In problem 9.33 the result is $A = \frac{μ_{0} m_{0} ω^{2}}{4 π c}$

Determine the average value of Poynting vector intensity.

Substitute $\frac{μ_{0} m_{0} ω}{4 π} \frac{\sin θ}{r} [\frac{1}{r} \sin [ω (t - \frac{r}{c})] + \frac{ω}{c} \cos [ω (t - \frac{r}{c})]]] \hat{ϕ}$ for $E$ and

$B = \frac{μ_{0} m_{0}}{4 π} \{\begin{array}{l} \frac{2 \cos θ}{r^{2}} [\frac{1}{r} \cos [ω (t - \frac{r}{c})] - \frac{ω}{c} \sin [ω (t - \frac{r}{c})] \hat{r}] \\ - \frac{\sin θ}{r} [\begin{array}{l} - \frac{1}{r^{2}} \cos [ω (t - \frac{r}{c})] + \frac{ω}{r c} \sin ω [(t - \frac{r}{c})] \\ + {(\frac{ω}{c})}^{2} \cos ω [(t - \frac{r}{c})] \end{array}] \end{array}\}$ for $B$ into equation (3).

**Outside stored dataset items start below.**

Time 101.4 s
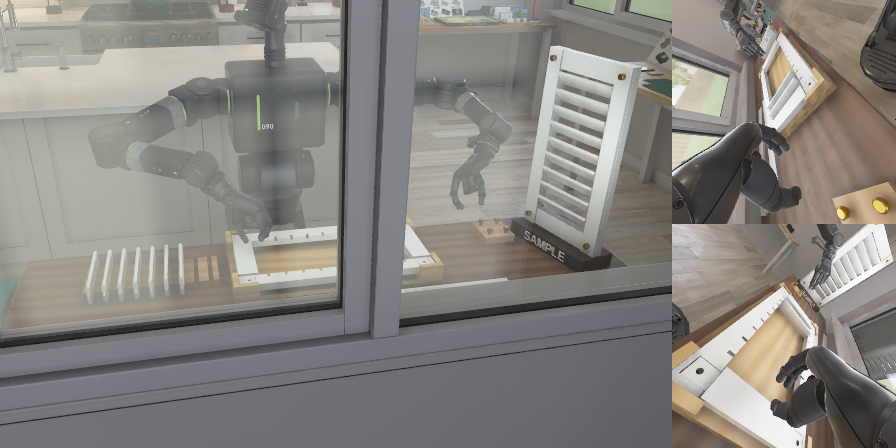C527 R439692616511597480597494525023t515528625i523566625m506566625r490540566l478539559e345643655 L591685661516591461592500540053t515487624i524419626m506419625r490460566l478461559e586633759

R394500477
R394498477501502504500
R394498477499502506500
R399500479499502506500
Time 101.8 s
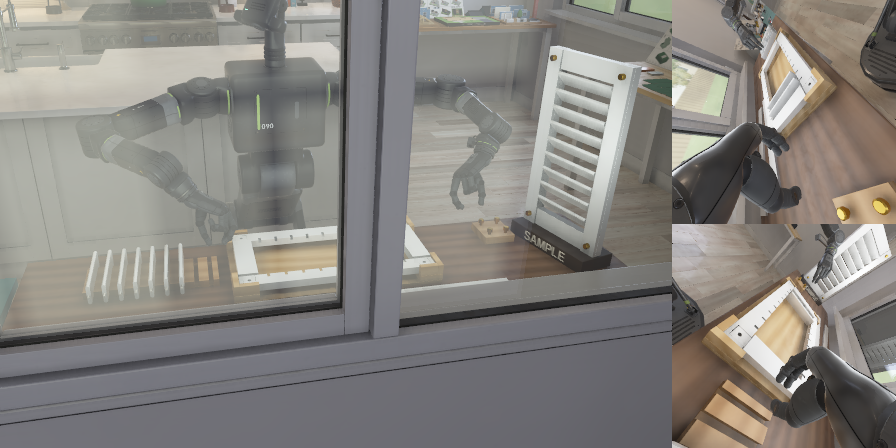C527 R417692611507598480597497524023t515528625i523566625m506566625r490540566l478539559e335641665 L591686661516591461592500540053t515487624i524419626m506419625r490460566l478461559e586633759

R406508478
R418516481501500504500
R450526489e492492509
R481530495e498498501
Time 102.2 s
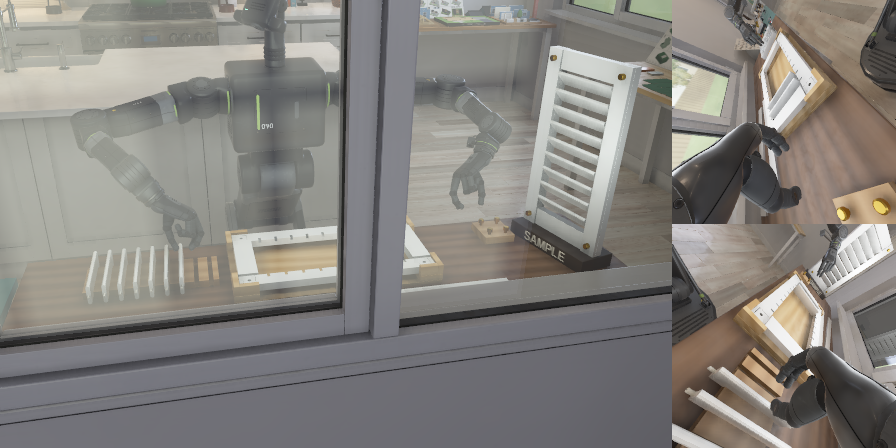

$\begin{array}{l} S = \frac{1}{c} (E \times B) \\ S = \frac{μ_{0} m_{0}^{2} ω^{3}}{16 π^{2} c^{2}} (\frac{\sin θ}{r^{2}}) \{\begin{matrix} \frac{2 \cos θ}{r} [(1 - \frac{c^{2}}{ω^{2} r^{2}}) \sin u \cos u + \frac{c}{ω r} (\cos^{2} u - \sin^{2} u)] \hat{θ} \\ + \sin θ [\begin{array}{l} (- \frac{2}{r} + \frac{c^{2}}{ω^{2} r^{3}}) \sin u \cos u + \frac{ω}{c} \cos^{2} u \\ + \frac{c}{ω r^{2}} (\sin^{2} u - \cos^{2} u) \end{array}] \hat{r} \end{matrix}\} \end{array}$

Here, $u = - ω (t - \frac{r}{c})$

Then average value of Poynting vector is intensity

$⟨ S ⟩ = \frac{μ_{0} m_{0}^{2} ω^{4}}{32 π^{2} c^{3}} \frac{\sin^{2} θ}{r^{2}} \hat{r}$

This is the same radiation intensity that we estimated using approximations.

Therefore, the average value of Poynting vector intensity is $< S > = \frac{μ_{0} m_{0}^{2} ω^{4}}{32 π^{2} c^{3}} \frac{\sin^{2} θ}{r^{2}} \hat{r}$ .